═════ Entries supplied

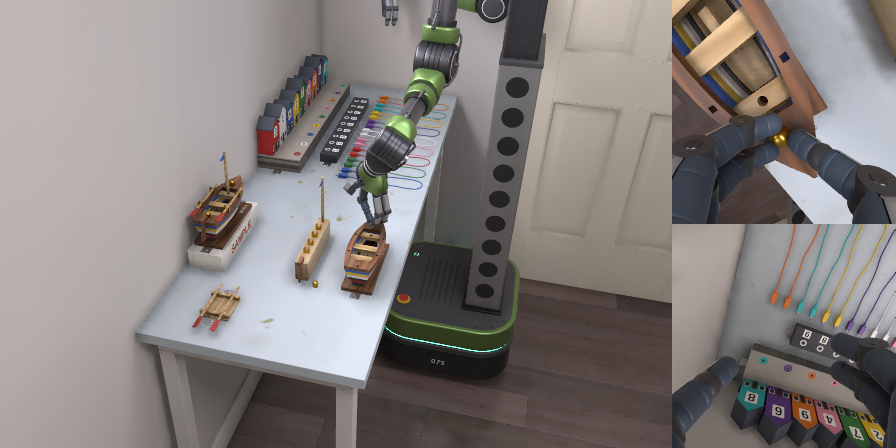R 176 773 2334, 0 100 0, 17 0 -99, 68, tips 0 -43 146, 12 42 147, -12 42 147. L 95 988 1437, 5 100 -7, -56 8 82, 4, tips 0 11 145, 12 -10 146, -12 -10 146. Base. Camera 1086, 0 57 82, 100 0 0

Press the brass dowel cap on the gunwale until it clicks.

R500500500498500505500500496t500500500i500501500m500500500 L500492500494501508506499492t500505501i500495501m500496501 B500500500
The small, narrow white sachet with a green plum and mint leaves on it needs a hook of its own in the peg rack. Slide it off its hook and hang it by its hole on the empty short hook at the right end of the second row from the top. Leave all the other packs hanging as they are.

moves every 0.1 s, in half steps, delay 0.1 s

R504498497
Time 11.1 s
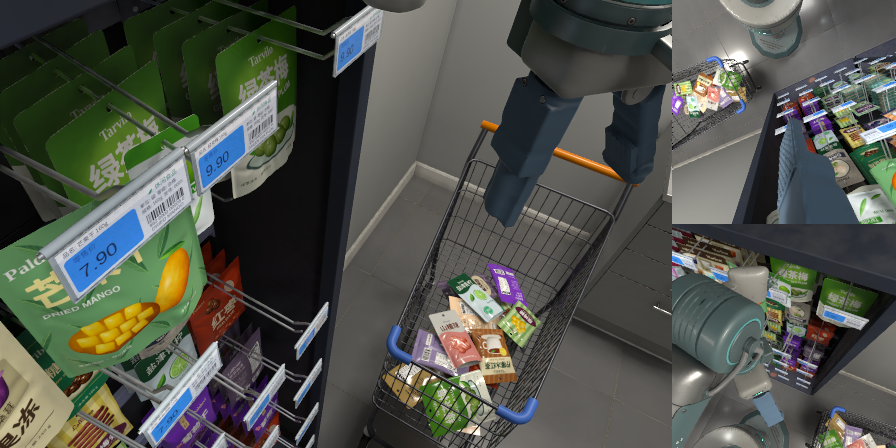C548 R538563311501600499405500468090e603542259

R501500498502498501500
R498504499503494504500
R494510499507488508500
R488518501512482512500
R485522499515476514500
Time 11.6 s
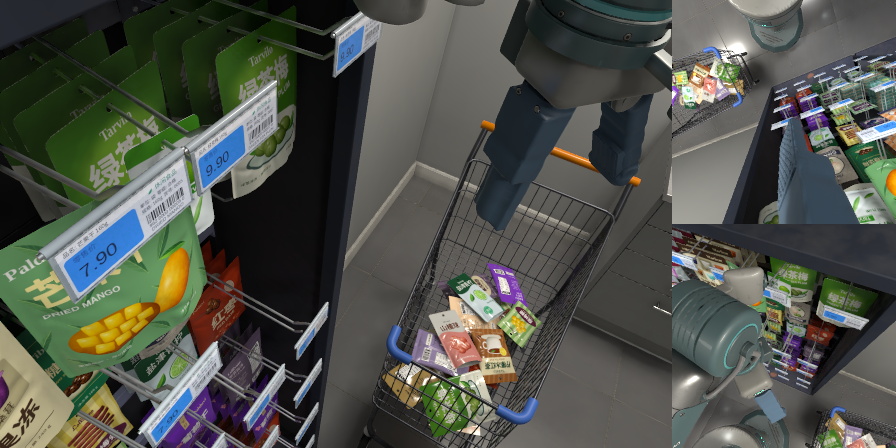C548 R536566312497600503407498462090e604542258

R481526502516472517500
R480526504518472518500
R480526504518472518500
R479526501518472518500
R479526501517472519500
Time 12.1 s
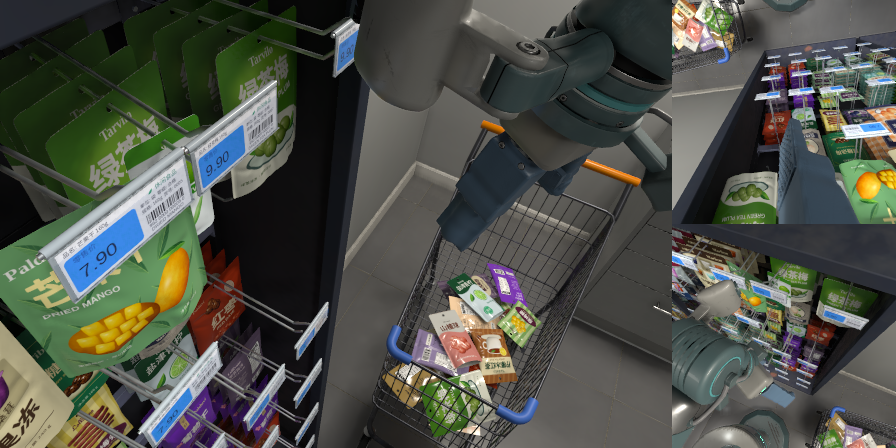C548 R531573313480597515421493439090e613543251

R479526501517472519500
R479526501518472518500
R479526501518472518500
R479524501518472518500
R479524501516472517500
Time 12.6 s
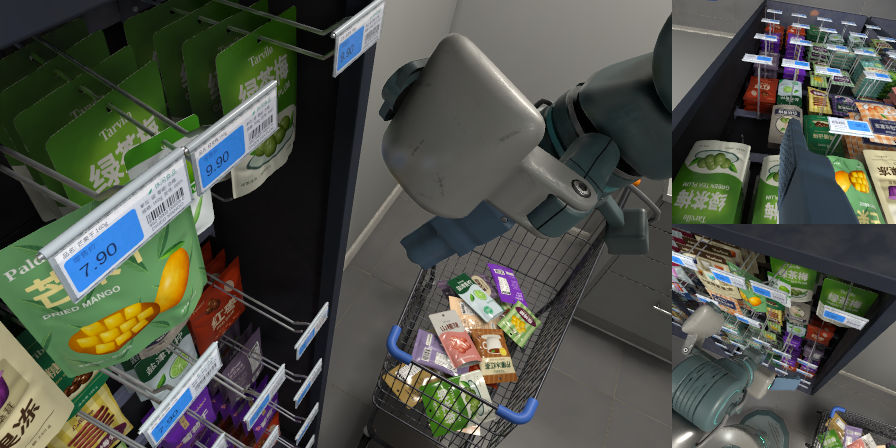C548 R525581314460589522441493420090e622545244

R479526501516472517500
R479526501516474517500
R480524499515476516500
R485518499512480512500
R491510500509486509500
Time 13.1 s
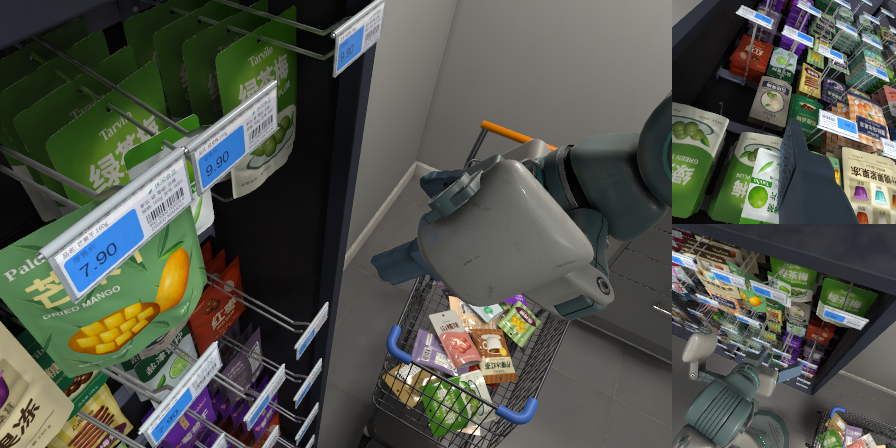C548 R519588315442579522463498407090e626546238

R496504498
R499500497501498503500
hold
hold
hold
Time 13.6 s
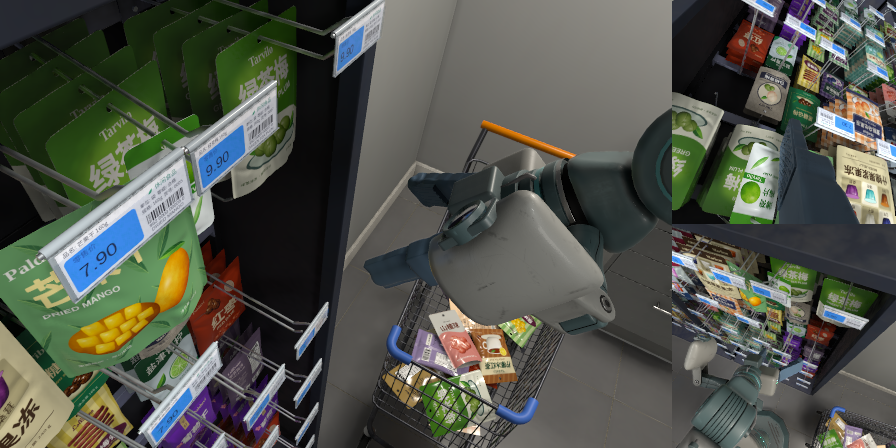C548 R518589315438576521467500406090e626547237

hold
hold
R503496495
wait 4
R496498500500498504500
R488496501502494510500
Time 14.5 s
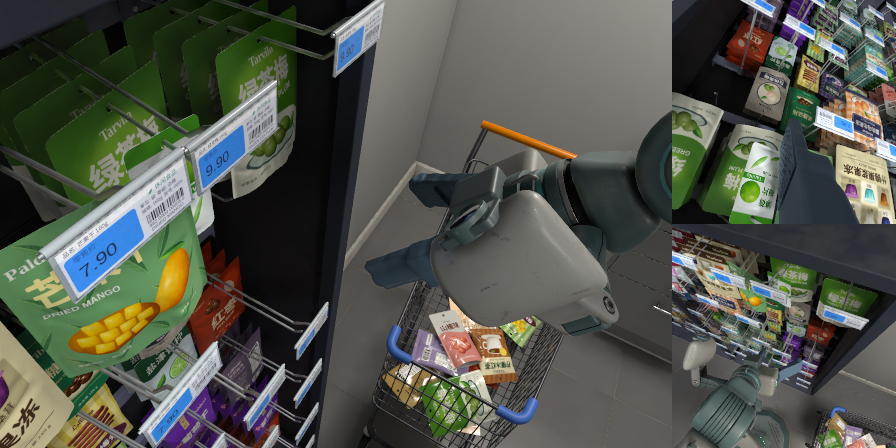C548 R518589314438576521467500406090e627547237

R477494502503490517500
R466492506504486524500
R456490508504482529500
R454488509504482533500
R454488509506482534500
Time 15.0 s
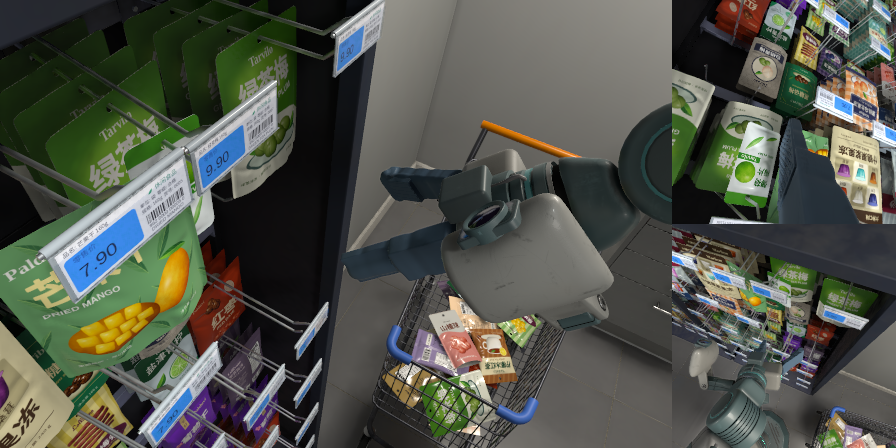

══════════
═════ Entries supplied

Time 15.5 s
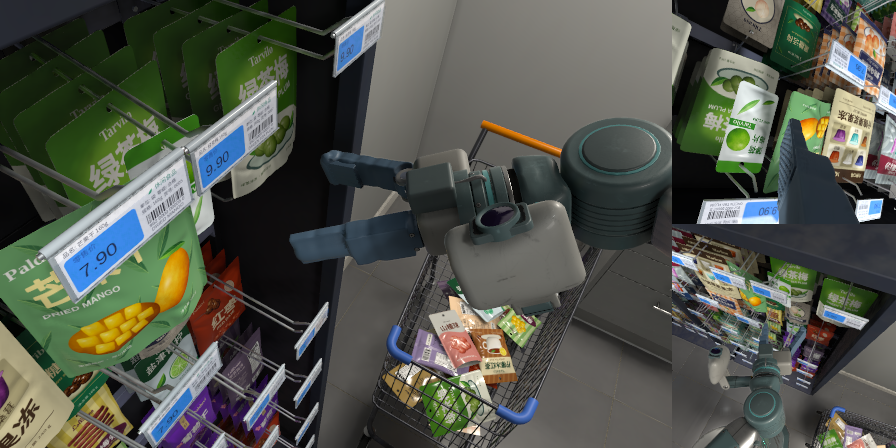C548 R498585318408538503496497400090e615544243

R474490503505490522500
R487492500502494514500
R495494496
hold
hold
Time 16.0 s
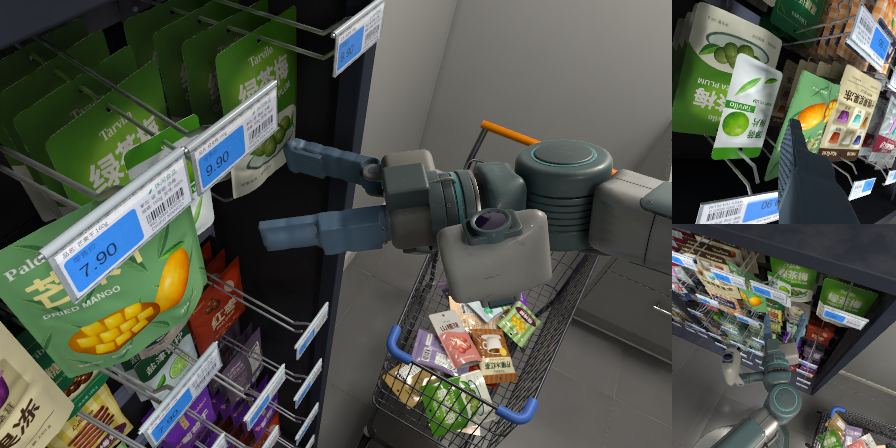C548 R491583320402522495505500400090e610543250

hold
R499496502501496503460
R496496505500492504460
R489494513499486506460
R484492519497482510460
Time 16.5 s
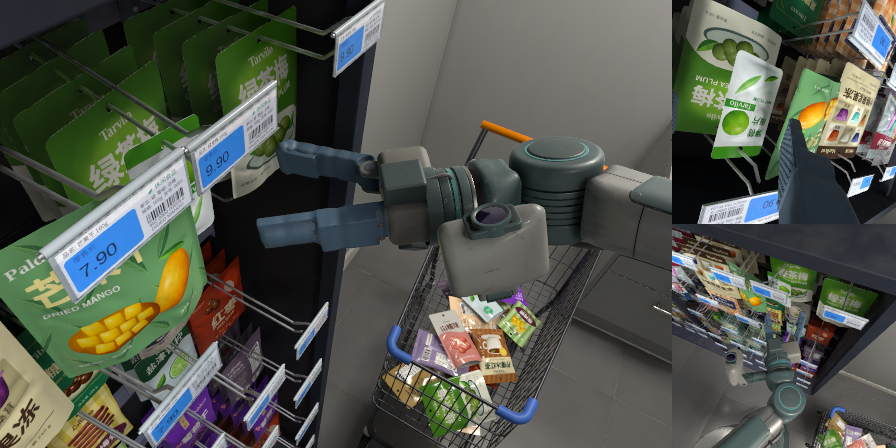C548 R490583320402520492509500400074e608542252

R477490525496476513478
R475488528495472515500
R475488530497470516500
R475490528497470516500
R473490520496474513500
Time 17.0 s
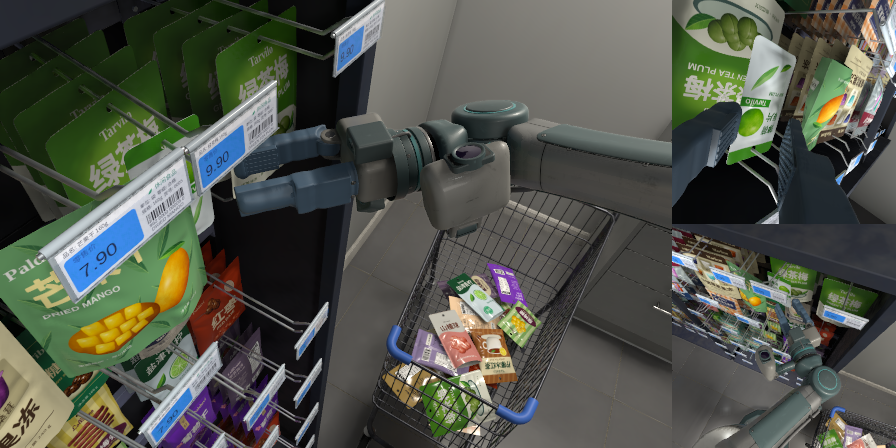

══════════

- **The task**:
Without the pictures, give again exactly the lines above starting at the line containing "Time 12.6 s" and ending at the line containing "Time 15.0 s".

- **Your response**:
Time 12.6 s
C548 R525581314460589522441493420090e622545244

R479526501516472517500
R479526501516474517500
R480524499515476516500
R485518499512480512500
R491510500509486509500
Time 13.1 s
C548 R519588315442579522463498407090e626546238

R496504498
R499500497501498503500
hold
hold
hold
Time 13.6 s
C548 R518589315438576521467500406090e626547237

hold
hold
R503496495
wait 4
R496498500500498504500
R488496501502494510500
Time 14.5 s
C548 R518589314438576521467500406090e627547237

R477494502503490517500
R466492506504486524500
R456490508504482529500
R454488509504482533500
R454488509506482534500
Time 15.0 s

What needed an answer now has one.